Concurrency really matters for SQL Data Warehouse workloads! There is a lot of talk about what you really need to have an analytics-driven organization when it comes to the underlying data platform, which will need to serve all of your data to all of your users.
The need for a server that is capable of serving in-house Data and that of users has been a concern for organizations. Do you need to store data in tables or files? What you need is something that stores data in these two cases while being able to deliver high performance on lots of data. Snowflakes are the single platform that keeps both lake-use data and warehousing workloads that need high concurrency.

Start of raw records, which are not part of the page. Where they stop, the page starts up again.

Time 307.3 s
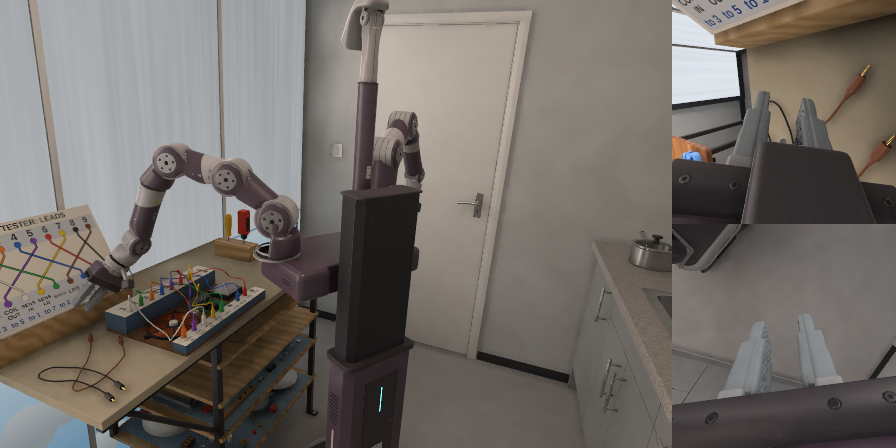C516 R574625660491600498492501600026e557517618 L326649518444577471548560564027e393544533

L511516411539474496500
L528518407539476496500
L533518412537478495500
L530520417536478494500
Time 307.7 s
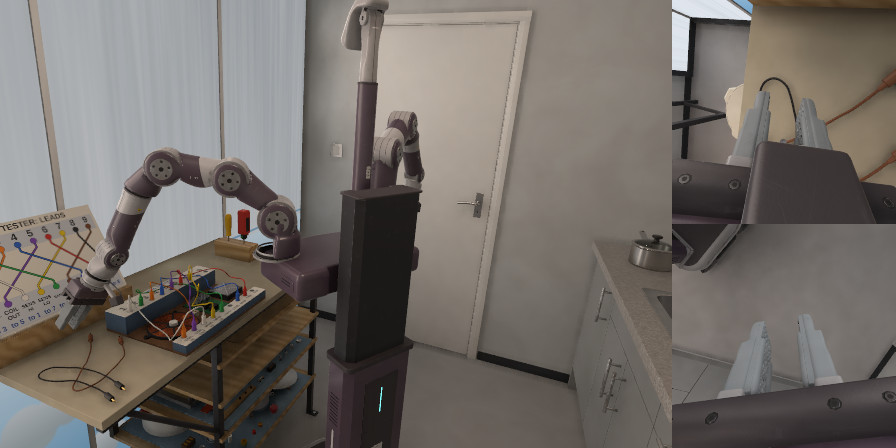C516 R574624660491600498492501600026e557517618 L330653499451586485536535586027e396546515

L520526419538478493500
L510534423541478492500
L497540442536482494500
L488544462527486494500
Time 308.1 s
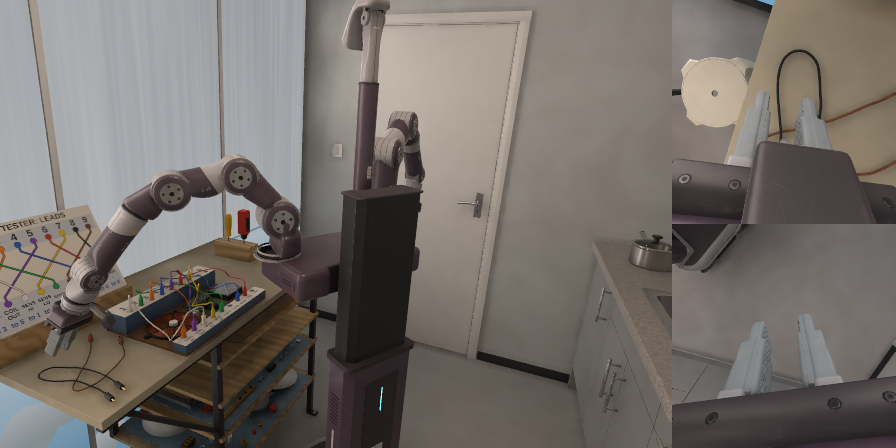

Why do you need concurrency? A typical BI dashboard that most users use today to look at their data. One dashboard on BI has 12 visuals (8 charts and 4 KPIs). This means every time a user clicks and selects a piece of data, and this tool will send 12 simultaneous queries to the underlying data platform. This jam packs all the data at once, confusing the data analysts. The introduction of concurrency on a modern cloud data platform like Snowflake, which can easily run your data warehousing, Data Lake, and data engineering & to such databases, will aid the separation of the data and also affect data cleaning before delivering it to the database.
I did a test for my personal education to understand where these technologies stand in terms of serving Ad-hoc BI and reporting workloads. I will be comparing the speed, variation in Nodes used, and timing of Snowflake to Lakehouse and Snowflake to Ad-hoc BI.
I will be giving a short analysis of the results, starting with Snowflake.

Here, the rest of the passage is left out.